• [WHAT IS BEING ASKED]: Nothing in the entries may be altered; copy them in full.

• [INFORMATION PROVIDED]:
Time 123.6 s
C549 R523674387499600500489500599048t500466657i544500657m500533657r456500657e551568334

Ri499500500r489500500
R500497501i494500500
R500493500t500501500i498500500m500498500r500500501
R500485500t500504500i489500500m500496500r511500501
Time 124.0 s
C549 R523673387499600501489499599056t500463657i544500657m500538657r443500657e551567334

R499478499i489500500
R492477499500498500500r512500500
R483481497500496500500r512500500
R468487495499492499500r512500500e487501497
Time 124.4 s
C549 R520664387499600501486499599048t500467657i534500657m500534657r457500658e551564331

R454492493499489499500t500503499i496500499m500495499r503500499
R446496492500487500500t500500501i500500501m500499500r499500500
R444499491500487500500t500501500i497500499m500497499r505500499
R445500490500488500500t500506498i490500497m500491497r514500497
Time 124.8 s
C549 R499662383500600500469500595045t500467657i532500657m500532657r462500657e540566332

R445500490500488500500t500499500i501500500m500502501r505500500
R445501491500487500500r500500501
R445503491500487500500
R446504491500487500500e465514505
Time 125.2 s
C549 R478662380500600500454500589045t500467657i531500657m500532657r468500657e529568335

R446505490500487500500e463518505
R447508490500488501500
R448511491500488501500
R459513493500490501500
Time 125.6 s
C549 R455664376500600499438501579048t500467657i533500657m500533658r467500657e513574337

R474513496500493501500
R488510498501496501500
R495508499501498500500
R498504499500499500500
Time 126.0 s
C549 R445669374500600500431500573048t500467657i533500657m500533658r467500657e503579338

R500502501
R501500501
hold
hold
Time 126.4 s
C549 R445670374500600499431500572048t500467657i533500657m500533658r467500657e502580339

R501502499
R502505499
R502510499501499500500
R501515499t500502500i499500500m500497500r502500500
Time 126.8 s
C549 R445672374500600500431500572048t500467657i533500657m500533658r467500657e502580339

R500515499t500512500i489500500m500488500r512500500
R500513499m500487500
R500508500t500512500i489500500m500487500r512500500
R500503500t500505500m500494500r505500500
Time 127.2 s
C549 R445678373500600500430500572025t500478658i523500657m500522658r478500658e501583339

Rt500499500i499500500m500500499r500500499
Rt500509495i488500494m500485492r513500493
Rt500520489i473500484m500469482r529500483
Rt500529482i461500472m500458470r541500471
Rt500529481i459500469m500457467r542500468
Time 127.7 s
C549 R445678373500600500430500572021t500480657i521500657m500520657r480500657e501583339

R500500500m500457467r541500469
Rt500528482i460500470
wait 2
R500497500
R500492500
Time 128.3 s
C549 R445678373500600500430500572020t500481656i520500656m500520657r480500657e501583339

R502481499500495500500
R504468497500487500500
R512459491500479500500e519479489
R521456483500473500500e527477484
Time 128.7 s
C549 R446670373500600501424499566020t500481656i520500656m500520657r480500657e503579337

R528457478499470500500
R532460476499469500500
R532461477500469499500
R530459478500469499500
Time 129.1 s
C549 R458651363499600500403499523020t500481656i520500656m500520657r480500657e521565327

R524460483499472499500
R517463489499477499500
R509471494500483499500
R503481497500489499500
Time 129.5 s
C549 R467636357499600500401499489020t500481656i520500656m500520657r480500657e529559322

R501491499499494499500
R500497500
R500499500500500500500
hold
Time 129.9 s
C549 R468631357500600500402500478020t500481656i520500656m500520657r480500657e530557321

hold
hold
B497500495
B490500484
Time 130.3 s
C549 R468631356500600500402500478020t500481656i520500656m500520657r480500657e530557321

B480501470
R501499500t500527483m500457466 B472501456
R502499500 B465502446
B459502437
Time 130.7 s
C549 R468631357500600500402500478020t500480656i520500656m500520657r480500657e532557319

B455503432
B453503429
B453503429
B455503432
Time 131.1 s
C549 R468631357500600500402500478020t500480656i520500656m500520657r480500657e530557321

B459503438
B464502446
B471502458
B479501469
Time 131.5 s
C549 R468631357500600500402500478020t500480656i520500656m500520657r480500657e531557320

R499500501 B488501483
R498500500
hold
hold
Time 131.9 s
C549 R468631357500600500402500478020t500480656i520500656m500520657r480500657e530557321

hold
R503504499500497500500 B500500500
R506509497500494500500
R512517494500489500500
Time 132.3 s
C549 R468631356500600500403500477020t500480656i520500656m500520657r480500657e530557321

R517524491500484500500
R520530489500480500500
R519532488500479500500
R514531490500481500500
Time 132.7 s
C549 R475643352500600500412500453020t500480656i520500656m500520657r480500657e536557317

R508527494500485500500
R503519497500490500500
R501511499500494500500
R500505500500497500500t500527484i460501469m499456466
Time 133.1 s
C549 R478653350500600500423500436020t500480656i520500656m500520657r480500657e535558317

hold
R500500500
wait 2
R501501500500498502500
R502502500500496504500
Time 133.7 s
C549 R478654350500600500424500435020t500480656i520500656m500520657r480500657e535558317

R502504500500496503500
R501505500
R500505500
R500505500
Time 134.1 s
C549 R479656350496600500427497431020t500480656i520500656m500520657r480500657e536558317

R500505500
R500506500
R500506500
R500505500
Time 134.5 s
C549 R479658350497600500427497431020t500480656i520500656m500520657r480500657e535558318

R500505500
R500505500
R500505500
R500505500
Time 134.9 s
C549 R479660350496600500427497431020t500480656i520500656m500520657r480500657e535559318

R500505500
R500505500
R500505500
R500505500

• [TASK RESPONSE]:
Time 123.6 s
C549 R523674387499600500489500599048t500466657i544500657m500533657r456500657e551568334

Ri499500500r489500500
R500497501i494500500
R500493500t500501500i498500500m500498500r500500501
R500485500t500504500i489500500m500496500r511500501
Time 124.0 s
C549 R523673387499600501489499599056t500463657i544500657m500538657r443500657e551567334

R499478499i489500500
R492477499500498500500r512500500
R483481497500496500500r512500500
R468487495499492499500r512500500e487501497
Time 124.4 s
C549 R520664387499600501486499599048t500467657i534500657m500534657r457500658e551564331

R454492493499489499500t500503499i496500499m500495499r503500499
R446496492500487500500t500500501i500500501m500499500r499500500
R444499491500487500500t500501500i497500499m500497499r505500499
R445500490500488500500t500506498i490500497m500491497r514500497
Time 124.8 s
C549 R499662383500600500469500595045t500467657i532500657m500532657r462500657e540566332

R445500490500488500500t500499500i501500500m500502501r505500500
R445501491500487500500r500500501
R445503491500487500500
R446504491500487500500e465514505
Time 125.2 s
C549 R478662380500600500454500589045t500467657i531500657m500532657r468500657e529568335

R446505490500487500500e463518505
R447508490500488501500
R448511491500488501500
R459513493500490501500
Time 125.6 s
C549 R455664376500600499438501579048t500467657i533500657m500533658r467500657e513574337

R474513496500493501500
R488510498501496501500
R495508499501498500500
R498504499500499500500
Time 126.0 s
C549 R445669374500600500431500573048t500467657i533500657m500533658r467500657e503579338

R500502501
R501500501
hold
hold
Time 126.4 s
C549 R445670374500600499431500572048t500467657i533500657m500533658r467500657e502580339

R501502499
R502505499
R502510499501499500500
R501515499t500502500i499500500m500497500r502500500
Time 126.8 s
C549 R445672374500600500431500572048t500467657i533500657m500533658r467500657e502580339

R500515499t500512500i489500500m500488500r512500500
R500513499m500487500
R500508500t500512500i489500500m500487500r512500500
R500503500t500505500m500494500r505500500
Time 127.2 s
C549 R445678373500600500430500572025t500478658i523500657m500522658r478500658e501583339

Rt500499500i499500500m500500499r500500499
Rt500509495i488500494m500485492r513500493
Rt500520489i473500484m500469482r529500483
Rt500529482i461500472m500458470r541500471
Rt500529481i459500469m500457467r542500468
Time 127.7 s
C549 R445678373500600500430500572021t500480657i521500657m500520657r480500657e501583339

R500500500m500457467r541500469
Rt500528482i460500470
wait 2
R500497500
R500492500
Time 128.3 s
C549 R445678373500600500430500572020t500481656i520500656m500520657r480500657e501583339

R502481499500495500500
R504468497500487500500
R512459491500479500500e519479489
R521456483500473500500e527477484
Time 128.7 s
C549 R446670373500600501424499566020t500481656i520500656m500520657r480500657e503579337

R528457478499470500500
R532460476499469500500
R532461477500469499500
R530459478500469499500
Time 129.1 s
C549 R458651363499600500403499523020t500481656i520500656m500520657r480500657e521565327

R524460483499472499500
R517463489499477499500
R509471494500483499500
R503481497500489499500
Time 129.5 s
C549 R467636357499600500401499489020t500481656i520500656m500520657r480500657e529559322

R501491499499494499500
R500497500
R500499500500500500500
hold
Time 129.9 s
C549 R468631357500600500402500478020t500481656i520500656m500520657r480500657e530557321

hold
hold
B497500495
B490500484
Time 130.3 s
C549 R468631356500600500402500478020t500481656i520500656m500520657r480500657e530557321

B480501470
R501499500t500527483m500457466 B472501456
R502499500 B465502446
B459502437
Time 130.7 s
C549 R468631357500600500402500478020t500480656i520500656m500520657r480500657e532557319

B455503432
B453503429
B453503429
B455503432
Time 131.1 s
C549 R468631357500600500402500478020t500480656i520500656m500520657r480500657e530557321

B459503438
B464502446
B471502458
B479501469
Time 131.5 s
C549 R468631357500600500402500478020t500480656i520500656m500520657r480500657e531557320

R499500501 B488501483
R498500500
hold
hold
Time 131.9 s
C549 R468631357500600500402500478020t500480656i520500656m500520657r480500657e530557321

hold
R503504499500497500500 B500500500
R506509497500494500500
R512517494500489500500
Time 132.3 s
C549 R468631356500600500403500477020t500480656i520500656m500520657r480500657e530557321

R517524491500484500500
R520530489500480500500
R519532488500479500500
R514531490500481500500
Time 132.7 s
C549 R475643352500600500412500453020t500480656i520500656m500520657r480500657e536557317

R508527494500485500500
R503519497500490500500
R501511499500494500500
R500505500500497500500t500527484i460501469m499456466
Time 133.1 s
C549 R478653350500600500423500436020t500480656i520500656m500520657r480500657e535558317

hold
R500500500
wait 2
R501501500500498502500
R502502500500496504500
Time 133.7 s
C549 R478654350500600500424500435020t500480656i520500656m500520657r480500657e535558317

R502504500500496503500
R501505500
R500505500
R500505500
Time 134.1 s
C549 R479656350496600500427497431020t500480656i520500656m500520657r480500657e536558317

R500505500
R500506500
R500506500
R500505500
Time 134.5 s
C549 R479658350497600500427497431020t500480656i520500656m500520657r480500657e535558318

R500505500
R500505500
R500505500
R500505500
Time 134.9 s
C549 R479660350496600500427497431020t500480656i520500656m500520657r480500657e535559318

R500505500
R500505500
R500505500
R500505500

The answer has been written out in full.